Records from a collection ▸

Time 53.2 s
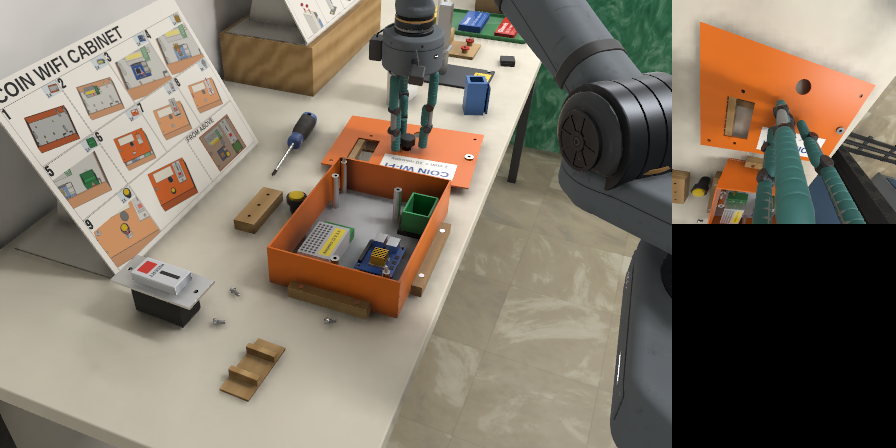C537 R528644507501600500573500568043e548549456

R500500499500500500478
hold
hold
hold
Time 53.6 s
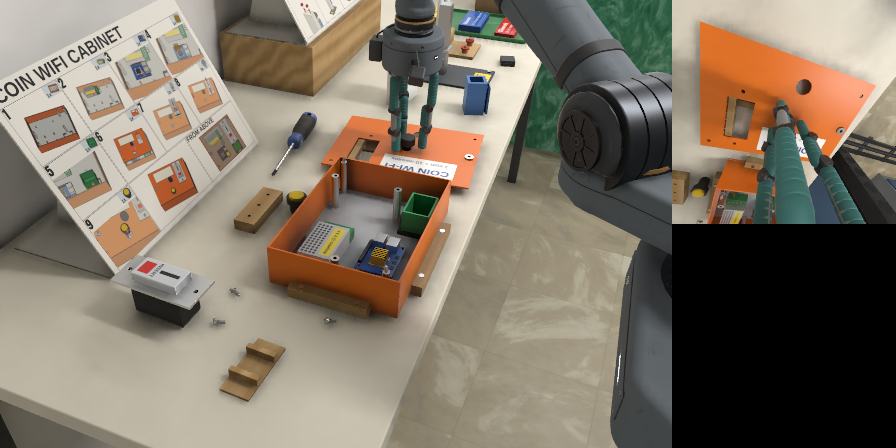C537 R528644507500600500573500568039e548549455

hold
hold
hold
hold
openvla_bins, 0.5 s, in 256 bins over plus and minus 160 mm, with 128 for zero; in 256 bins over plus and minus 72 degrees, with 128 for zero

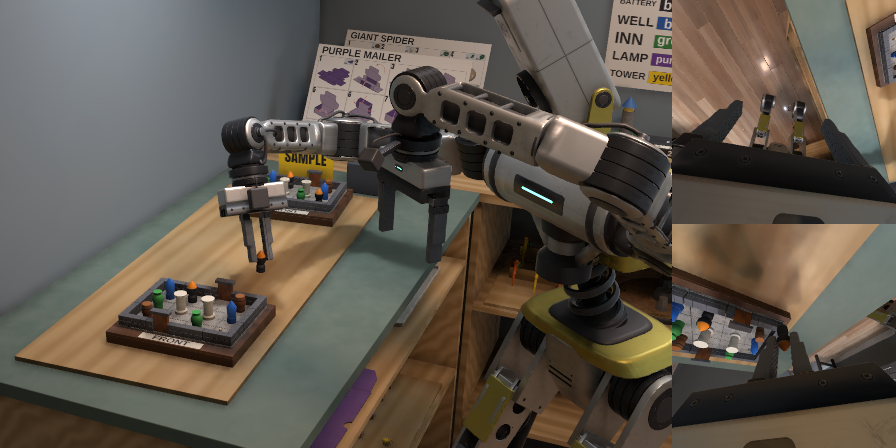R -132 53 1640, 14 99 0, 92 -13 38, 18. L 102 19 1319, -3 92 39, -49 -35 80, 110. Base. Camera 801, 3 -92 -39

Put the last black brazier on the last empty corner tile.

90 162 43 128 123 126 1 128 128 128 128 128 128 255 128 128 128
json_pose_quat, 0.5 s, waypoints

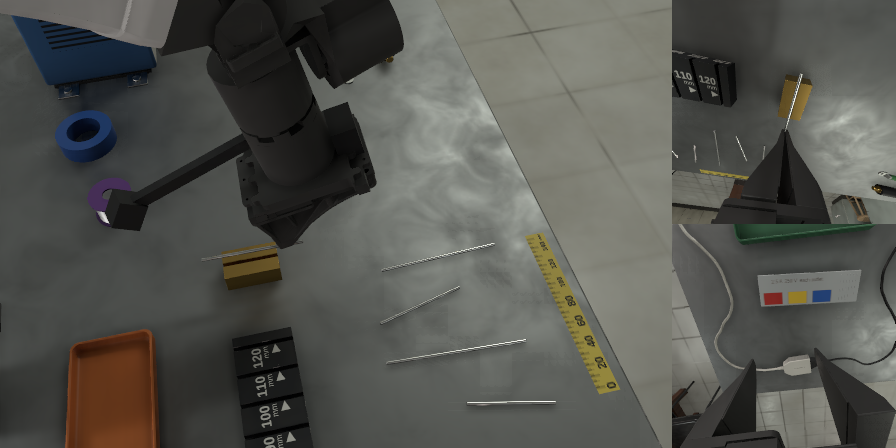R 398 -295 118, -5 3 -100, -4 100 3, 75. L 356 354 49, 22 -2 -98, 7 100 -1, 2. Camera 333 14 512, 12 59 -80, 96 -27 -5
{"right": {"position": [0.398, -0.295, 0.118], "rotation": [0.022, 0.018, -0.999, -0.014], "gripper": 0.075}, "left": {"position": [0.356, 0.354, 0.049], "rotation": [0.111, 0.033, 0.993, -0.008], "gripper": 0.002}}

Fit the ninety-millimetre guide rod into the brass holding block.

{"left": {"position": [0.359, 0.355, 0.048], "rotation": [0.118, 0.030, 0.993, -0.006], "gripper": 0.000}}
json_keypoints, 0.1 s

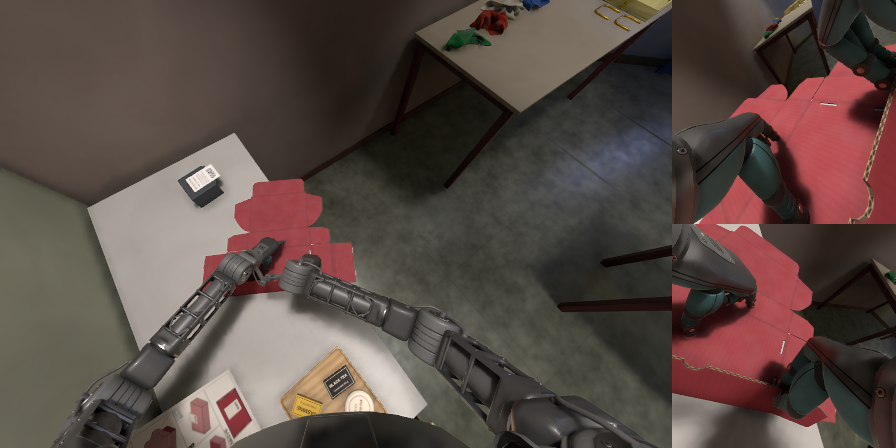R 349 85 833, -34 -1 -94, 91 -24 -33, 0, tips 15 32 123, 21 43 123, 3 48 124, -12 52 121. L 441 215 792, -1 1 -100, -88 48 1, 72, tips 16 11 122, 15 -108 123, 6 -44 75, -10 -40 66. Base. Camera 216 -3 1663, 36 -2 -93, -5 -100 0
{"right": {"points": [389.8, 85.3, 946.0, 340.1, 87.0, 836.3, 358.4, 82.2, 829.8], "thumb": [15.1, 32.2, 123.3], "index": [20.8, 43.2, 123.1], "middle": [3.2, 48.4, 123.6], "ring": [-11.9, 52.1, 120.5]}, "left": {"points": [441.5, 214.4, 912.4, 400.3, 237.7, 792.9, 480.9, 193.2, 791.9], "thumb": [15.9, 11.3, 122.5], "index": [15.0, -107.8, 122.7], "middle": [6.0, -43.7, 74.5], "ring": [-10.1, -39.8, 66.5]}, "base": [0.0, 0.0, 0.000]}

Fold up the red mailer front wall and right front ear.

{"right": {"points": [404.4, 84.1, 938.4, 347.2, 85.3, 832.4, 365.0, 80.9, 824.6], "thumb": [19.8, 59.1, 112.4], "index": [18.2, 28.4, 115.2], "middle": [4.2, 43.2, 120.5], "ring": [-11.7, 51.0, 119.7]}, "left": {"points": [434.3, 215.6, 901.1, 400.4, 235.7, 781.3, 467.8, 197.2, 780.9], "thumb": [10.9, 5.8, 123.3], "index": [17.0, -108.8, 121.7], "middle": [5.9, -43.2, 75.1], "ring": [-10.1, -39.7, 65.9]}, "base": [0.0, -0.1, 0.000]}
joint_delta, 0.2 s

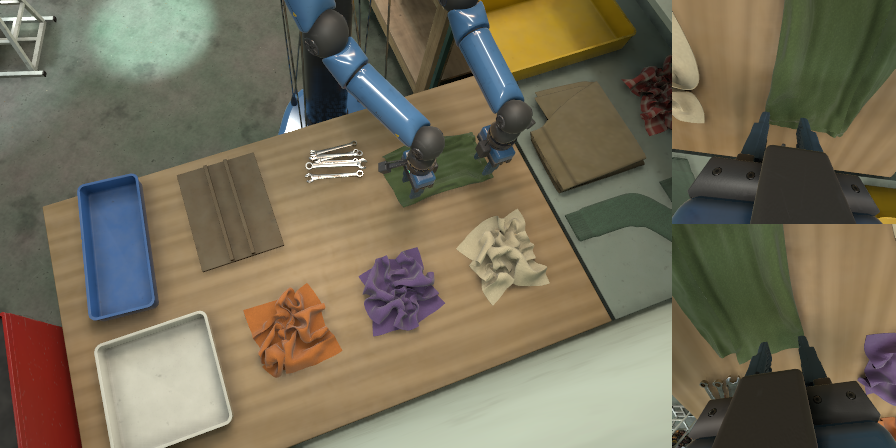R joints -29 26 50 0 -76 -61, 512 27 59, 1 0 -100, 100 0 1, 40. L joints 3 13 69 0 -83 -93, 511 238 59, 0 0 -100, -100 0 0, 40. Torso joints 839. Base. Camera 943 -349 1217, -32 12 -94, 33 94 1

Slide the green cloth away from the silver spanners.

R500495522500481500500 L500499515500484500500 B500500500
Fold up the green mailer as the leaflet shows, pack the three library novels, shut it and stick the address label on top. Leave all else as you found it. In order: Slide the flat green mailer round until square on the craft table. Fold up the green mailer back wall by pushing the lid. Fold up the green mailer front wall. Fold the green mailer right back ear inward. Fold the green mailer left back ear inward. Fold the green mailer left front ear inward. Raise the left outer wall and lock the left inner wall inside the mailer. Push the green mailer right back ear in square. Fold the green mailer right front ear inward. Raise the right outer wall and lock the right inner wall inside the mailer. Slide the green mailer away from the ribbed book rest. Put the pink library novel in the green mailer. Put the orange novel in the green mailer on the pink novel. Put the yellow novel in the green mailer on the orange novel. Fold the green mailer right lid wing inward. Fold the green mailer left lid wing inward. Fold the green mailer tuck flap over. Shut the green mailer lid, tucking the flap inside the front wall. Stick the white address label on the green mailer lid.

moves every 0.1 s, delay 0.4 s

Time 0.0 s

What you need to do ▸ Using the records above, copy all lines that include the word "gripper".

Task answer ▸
{"right": {"position": [0.398, -0.295, 0.118], "rotation": [0.022, 0.018, -0.999, -0.014], "gripper": 0.075}, "left": {"position": [0.356, 0.354, 0.049], "rotation": [0.111, 0.033, 0.993, -0.008], "gripper": 0.002}}
{"left": {"position": [0.359, 0.355, 0.048], "rotation": [0.118, 0.030, 0.993, -0.006], "gripper": 0.000}}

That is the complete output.